I moderate a forum with a dedicated following of 150-200 users. In general, there are a couple posts an hour throughout the day from my users. There are times that a spambot will find us though and plasters it's filth all over the board. Clean up is easy for a moderator - delete the user and the posts go away. The oldest I recall seeing a spambot's manure sit on the site is about 2 hours.

My problem is that a small subset of my users are expecting immediate responses to their summons to clean up. I certainly am not able to be on call 24/7/365. I don't expect other moderators are able to be either. Other than spam, I don't think we require more moderators. Spam just makes the site ugly for a few hours (at most) and worries users.

I've tried talking with some of the users that complain and do understand their point that it is unsightly to visit the form and see it covered in garbage.

How can I talk with the community to help explain that we can't be around constantly, but also relay that we are all active moderators that have cleaned up after spam attacks? We aren't ignoring the site at all.

Regarding whether I am open to changes in how flags are handled, I am open to such changes and would like to hear feedback on that as well.

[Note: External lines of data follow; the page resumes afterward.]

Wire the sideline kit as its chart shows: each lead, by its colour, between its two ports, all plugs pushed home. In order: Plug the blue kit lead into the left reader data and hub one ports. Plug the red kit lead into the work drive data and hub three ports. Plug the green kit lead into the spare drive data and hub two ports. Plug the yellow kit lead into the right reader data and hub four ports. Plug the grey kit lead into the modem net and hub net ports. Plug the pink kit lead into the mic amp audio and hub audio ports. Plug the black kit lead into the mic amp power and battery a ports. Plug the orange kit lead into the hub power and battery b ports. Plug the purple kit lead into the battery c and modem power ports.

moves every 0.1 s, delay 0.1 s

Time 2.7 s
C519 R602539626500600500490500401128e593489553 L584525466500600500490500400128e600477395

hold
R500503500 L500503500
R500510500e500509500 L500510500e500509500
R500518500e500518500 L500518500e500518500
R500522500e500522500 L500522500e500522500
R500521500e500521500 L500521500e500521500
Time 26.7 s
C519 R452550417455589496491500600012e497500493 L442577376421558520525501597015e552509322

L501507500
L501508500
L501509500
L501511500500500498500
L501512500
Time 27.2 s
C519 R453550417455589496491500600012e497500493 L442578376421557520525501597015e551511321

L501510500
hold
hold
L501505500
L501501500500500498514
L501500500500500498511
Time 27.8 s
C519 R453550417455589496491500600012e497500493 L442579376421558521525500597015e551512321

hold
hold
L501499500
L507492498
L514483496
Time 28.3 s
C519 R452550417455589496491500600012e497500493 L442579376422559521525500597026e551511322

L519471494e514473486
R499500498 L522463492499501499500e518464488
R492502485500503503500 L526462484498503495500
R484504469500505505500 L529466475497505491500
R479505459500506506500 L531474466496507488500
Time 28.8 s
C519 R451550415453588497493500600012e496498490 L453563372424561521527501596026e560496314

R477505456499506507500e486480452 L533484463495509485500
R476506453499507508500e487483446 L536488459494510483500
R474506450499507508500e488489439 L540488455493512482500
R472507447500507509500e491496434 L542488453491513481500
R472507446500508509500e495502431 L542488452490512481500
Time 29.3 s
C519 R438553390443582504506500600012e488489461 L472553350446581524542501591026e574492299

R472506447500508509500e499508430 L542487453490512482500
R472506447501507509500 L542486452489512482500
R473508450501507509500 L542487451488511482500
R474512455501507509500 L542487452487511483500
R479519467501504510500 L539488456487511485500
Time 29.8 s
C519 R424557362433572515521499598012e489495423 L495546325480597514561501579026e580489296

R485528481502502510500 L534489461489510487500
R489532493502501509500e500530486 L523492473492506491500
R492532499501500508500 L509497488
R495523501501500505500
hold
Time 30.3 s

  • do you keep per-user statistics on how many their spam flags turned out valid / invalid? Sort of flag weight, indicating how reliable they are in reporting the issues...
    – gnat
    Commented Apr 18, 2015 at 8:07
  • @gnat, Not really, no. I think it'd be possible to build such a thing, but it'd involve going through old flags and comparing it to what still exists in the database.
    – Pickle
    Commented Apr 18, 2015 at 14:24
  • Here's a list of mostly technical solutions to spam: webmasters.stackexchange.com/a/25377/6901
    – user319
    Commented Apr 22, 2015 at 16:31

1 Answer 1


On managing user expectations, I've seen a related problem on a site I moderate; with three moderators (who are active but all have "day jobs" too), flags can hang around for a few hours. We've had users request more moderators, but that really only shifts the problem -- ok, maybe by adding some moderators you get your spam-handling down from two hours to one, but no human-driven system that's actually managable is going to produce instantaneous results until your community is way bigger. (Stack Overflow can kill spam in seconds to minutes because they have tens of thousands of active users; a small site with 200 users can't react that quickly.)

We said basically that to our users, and the grumbling died down. We also have some pretty good automated spam-response, which helps -- too much spam from the same source results in that source being unable to post.

That said, if you are able to make some changes to your platform, you can enable your users to keep the spam off the front page without making them all full moderators. Consider these approaches:

  • If a threshold number of spam flags is reached, hide the post (don't display it on the front page). Leave the flags for moderator review; you want to make sure the spam really is spam. But in the meantime, you don't need to display it to the world. The cost of a false positive is, from what you've said, a delay of a couple hours before the post is released, and on a site with the traffic patterns you've described, that's no big deal.

  • Auto-moderate first posts. Like in the previous point, posts are held for review before being shown on the front page. Maybe you can enable your established users to do these reviews; this doesn't require a moderator if you have some notion of which users are trusted. (You don't want the spammers approving each others' posts, after all.) This is assuming that most of your spam comes from new users; if your established users are spamming this won't help. I've been on several mailing lists over that auto-moderate first posts from new users and it seems to work well.

  • Use history to make decisions about incoming posts, either by user or by IP address. If you aren't moderating new-user posts, or you have a user whose first post was innocuous, then you might have a policy that any recent spam from that user causes posts to be moderated. Or if you're getting a lot of spam from one IP address or block, maybe you moderate everything coming from there. (If you do that, you'll want to age that history away over time; one spammer from my ISP a year ago shouldn't block me now.) Stack Exchange does something along these lines and it's made a real difference there.

  • Limit velocity of posts from new users. If your problem is that a spambot drops 50 junk posts on your site before anybody sees and then you're never going to hear from that bot again, then using spam history won't help. But should a new user be able to post 50 posts in an hour? Probably not. Consider limiting the velocity of posts, at least for new users. Allow established users who have contributed useful content to bypass this limit.